Did you miss me? I’ve been battling a cold for over a week now, and it’s definitely cramping my style — including cutting down on my blog writing.
I just got this month’s copy of the American Water Works Association’s “Opflow” magazine, and found an article on on-site chlorine generation. You can find it at:
You can only access the full article if you are an AWWA member. And if you’re not a member, why aren’t you? You should all be members of our professional trade organization, as I have been for over 30 years. In fact, I’m now a proud Life Member!
Chlorine is the most widely used disinfectant in this country, as it has been for the past century. While chlorine has saved countless lives through the eradication of cholera, typhoid, dysentery, and other waterborne diseases, it has also posed severe safe handling concerns. In fact, at about the time that chlorine disinfection of water supplies began to proliferate in this country, chlorine was being used on the battlefields of Europe as a weapon of mass destruction. Chlorine in the gas form is nasty stuff — for microbes and humans alike.

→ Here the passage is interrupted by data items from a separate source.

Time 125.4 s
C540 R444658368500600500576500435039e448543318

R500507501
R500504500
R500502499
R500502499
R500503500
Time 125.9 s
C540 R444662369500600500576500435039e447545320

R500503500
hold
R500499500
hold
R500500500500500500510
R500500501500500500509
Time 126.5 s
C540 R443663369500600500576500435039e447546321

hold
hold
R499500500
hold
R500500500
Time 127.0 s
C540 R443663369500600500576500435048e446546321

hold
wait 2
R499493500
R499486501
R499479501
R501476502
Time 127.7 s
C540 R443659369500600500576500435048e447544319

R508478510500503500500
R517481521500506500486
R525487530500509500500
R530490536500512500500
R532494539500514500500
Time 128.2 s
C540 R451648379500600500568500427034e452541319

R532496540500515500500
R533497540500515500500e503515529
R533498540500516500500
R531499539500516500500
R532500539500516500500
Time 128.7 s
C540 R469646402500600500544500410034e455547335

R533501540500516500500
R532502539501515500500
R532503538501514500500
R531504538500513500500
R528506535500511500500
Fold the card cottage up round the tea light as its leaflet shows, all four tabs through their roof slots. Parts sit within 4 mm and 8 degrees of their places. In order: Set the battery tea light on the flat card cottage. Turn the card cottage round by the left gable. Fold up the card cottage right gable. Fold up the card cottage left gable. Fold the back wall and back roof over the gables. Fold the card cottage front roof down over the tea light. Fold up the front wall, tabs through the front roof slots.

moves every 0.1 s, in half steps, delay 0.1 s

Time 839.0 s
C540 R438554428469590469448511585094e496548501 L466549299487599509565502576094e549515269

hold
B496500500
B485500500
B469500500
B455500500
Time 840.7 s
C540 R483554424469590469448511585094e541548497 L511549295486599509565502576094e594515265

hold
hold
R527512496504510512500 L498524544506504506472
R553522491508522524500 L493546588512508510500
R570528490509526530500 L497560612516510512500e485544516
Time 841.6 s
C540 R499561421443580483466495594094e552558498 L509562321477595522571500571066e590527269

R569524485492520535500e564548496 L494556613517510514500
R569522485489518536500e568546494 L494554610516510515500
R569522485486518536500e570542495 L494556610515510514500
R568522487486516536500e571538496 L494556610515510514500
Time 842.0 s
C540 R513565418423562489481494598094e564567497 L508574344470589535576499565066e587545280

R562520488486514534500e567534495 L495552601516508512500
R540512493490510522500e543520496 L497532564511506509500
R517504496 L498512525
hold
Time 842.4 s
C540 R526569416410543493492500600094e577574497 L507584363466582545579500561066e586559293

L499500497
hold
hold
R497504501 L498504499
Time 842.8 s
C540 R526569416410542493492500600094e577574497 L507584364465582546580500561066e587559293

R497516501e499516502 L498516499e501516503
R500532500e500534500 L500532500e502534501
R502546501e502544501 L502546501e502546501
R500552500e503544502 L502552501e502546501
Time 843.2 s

Alternative chlorination chemicals like calcium hypochlorite granules and sodium hypochlorite bleach are used by many systems seeking to avoid the dangers of chlorine gas. These chemicals have some advantages and disadvantages when compared to chlorine gas, with the biggest advantage being greater chemical safety, and the biggest disadvantage being higher cost. The bleach has an additional problem in that it deteriorates fairly quickly, especially in heat and direct sunlight conditions.
In recent years, commercially-available systems to make sodium hypochlorite on-site have been developed. In general terms at least, I am a big fan. The only raw material that you need to purchase is salt. Nice, cheap, and easy to handle and store. This salt is converted into sodium hypochlorite by dissolving it in water — preferably soft water — and then applying electricity.
The higher electric bill is a concern, as is the cleaning of the electrodes in the unit. Hydrogen gas is also produced in the reaction, and it’s explosiveness presents another concern. Proper venting of this gas from the reactors and the storage tanks should easily mitigate this problem, however.
But the real advantage is that we are no longer filing Risk Management Plans with the Federal Bureau of Investigation — yes, the FBI! — because we are storing huge quantities of WMDs at our chlorination stations.
I think our customers — especially those near our existing chlorine facilities — would be big fans of this technology, too!